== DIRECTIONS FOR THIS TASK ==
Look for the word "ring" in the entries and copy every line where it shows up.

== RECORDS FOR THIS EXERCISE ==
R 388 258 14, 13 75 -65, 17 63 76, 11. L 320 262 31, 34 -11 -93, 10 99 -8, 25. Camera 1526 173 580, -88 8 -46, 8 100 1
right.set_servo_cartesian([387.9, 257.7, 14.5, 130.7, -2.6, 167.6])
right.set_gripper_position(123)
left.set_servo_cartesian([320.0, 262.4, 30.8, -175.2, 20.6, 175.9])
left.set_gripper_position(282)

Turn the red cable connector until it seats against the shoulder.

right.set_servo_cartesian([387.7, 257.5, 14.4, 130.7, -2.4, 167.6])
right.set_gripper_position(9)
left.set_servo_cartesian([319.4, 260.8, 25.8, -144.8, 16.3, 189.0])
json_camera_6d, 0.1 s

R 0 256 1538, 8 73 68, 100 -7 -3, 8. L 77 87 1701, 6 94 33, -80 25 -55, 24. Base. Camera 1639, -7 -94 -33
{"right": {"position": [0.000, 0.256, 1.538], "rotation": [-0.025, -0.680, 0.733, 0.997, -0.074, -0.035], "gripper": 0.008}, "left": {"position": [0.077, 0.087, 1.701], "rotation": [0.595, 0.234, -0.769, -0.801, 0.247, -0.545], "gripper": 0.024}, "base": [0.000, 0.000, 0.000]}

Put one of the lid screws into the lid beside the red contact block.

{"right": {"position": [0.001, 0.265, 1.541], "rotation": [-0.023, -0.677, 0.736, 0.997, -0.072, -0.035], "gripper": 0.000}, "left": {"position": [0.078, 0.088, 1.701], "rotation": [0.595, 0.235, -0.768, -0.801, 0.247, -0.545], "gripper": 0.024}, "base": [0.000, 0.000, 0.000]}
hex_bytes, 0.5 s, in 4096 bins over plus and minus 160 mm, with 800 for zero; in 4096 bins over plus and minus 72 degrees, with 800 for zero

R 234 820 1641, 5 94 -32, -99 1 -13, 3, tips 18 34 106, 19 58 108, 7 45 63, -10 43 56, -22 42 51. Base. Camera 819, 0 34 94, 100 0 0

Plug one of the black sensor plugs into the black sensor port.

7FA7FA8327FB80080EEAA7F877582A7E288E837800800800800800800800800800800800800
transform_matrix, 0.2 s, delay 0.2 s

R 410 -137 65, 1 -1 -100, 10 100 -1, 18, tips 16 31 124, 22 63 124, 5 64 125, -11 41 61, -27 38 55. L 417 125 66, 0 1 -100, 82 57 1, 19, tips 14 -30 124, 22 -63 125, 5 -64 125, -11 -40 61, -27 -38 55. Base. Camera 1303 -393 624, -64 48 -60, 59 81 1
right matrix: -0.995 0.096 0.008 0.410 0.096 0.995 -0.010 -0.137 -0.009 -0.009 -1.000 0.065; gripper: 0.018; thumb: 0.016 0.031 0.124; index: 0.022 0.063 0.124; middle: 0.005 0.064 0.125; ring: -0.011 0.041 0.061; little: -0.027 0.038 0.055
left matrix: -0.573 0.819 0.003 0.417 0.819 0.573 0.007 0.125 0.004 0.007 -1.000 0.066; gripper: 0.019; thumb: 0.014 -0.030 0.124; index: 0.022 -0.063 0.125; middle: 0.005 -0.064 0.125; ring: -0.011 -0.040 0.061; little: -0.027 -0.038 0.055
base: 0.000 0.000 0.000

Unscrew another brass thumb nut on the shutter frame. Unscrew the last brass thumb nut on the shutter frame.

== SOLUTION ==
right matrix: -0.995 0.096 0.008 0.410 0.096 0.995 -0.010 -0.137 -0.009 -0.009 -1.000 0.065; gripper: 0.018; thumb: 0.016 0.031 0.124; index: 0.022 0.063 0.124; middle: 0.005 0.064 0.125; ring: -0.011 0.041 0.061; little: -0.027 0.038 0.055
left matrix: -0.573 0.819 0.003 0.417 0.819 0.573 0.007 0.125 0.004 0.007 -1.000 0.066; gripper: 0.019; thumb: 0.014 -0.030 0.124; index: 0.022 -0.063 0.125; middle: 0.005 -0.064 0.125; ring: -0.011 -0.040 0.061; little: -0.027 -0.038 0.055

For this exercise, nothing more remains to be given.